Practical Concequeces of how sets Work
similar to dict, sets and frozensets also implement hash tables but each bucket only holds a reference. Just like dicts but without a value to go with it. similar concequences as above.
to sum up
Dictionaries are a keystone of Python. Beyond the basic dict , the standard library offers handy, ready-to-use specialized mappings like defaultdict , OrderedDict , ChainMap , and Counter , all defined in the collections module. The same module also provides the easy-to-extend UserDict class.

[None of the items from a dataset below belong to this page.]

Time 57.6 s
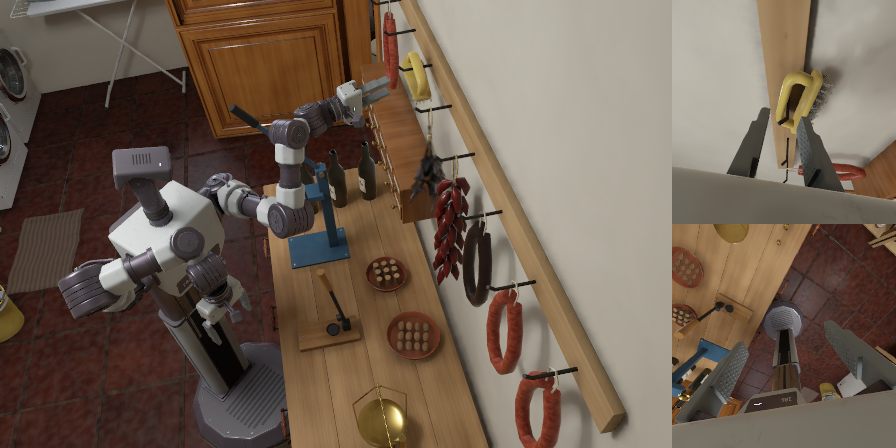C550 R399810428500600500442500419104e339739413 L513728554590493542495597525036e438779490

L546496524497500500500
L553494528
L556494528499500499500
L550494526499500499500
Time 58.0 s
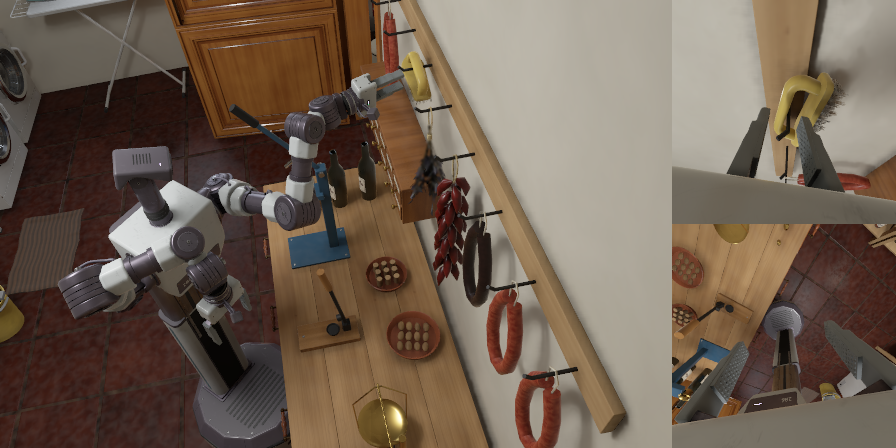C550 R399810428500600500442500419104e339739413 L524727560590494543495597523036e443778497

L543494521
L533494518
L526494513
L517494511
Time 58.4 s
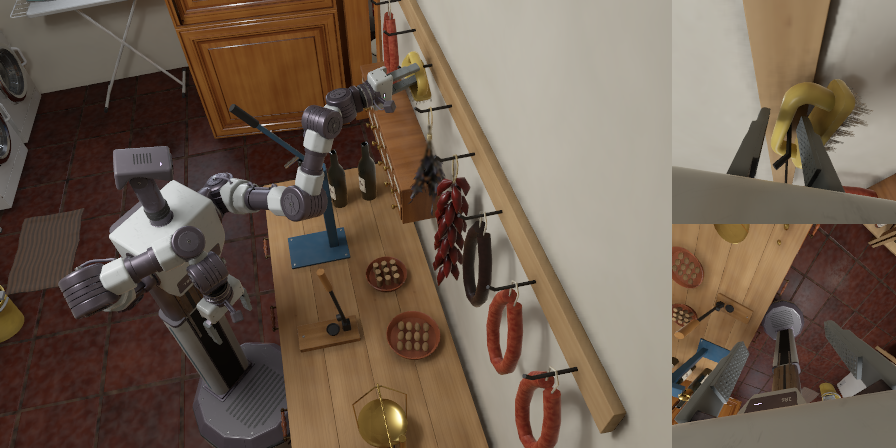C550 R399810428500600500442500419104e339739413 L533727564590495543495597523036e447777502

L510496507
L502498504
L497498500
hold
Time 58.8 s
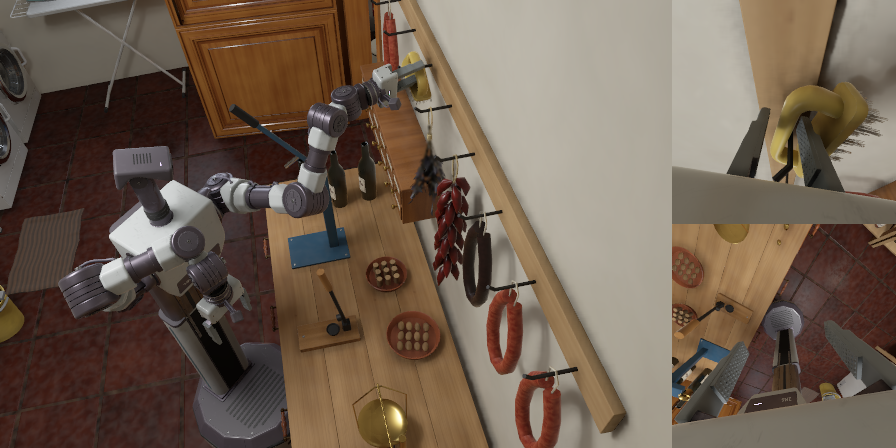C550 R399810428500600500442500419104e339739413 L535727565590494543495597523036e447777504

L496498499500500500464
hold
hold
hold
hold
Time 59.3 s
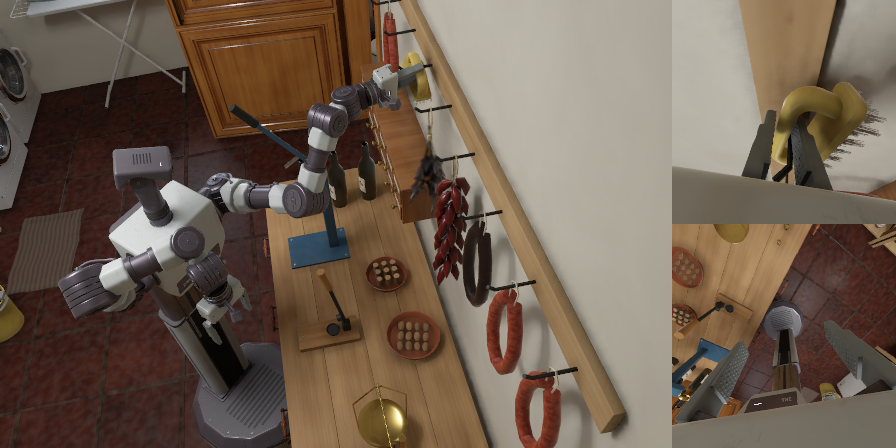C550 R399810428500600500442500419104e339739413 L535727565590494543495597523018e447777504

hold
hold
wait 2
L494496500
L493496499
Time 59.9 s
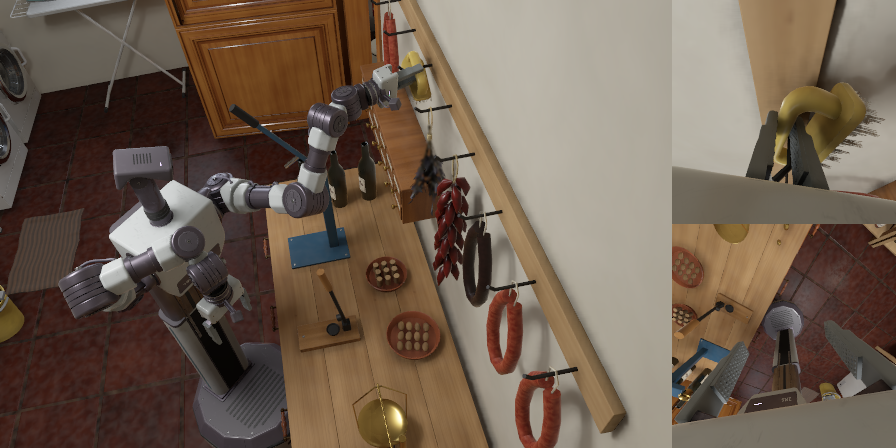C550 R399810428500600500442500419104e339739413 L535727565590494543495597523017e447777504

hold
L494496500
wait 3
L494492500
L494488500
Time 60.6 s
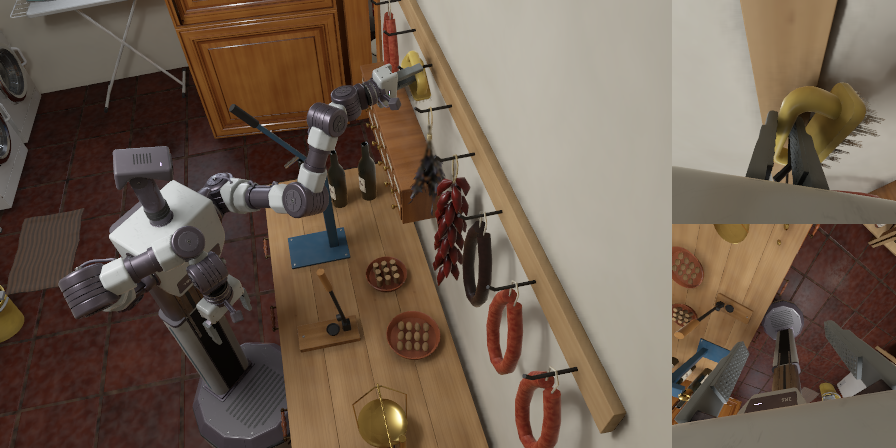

Two powerful methods available in most mappings are setdefault and update . The setdefault method is used to update items holding mutable values, for example, in a dict of list values, to avoid redundant searches for the same key. The update method allows bulk insertion or overwriting of items from any other mapping, from iterables providing (key, value) pairs and from keyword arguments. Mapping constructors also use update internally, allowing instances to be initialized from mappings, iterables, or keyword arguments.
A clever hook in the mapping API is the missing method, which lets you customize what happens when a key is not found. The collections.abc module provides the Mapping and MutableMapping abstract base classes for reference and type checking. The little-known MappingProxyType from the types module creates immutable mappings. There are also ABCs for Set and Mutable Set .
The hash table implementation underlying dict and set is extremely fast. Understand‐ ing its logic explains why items are apparently unordered and may even be reordered behind our backs. There is a price to pay for all this speed, and the price is in memory.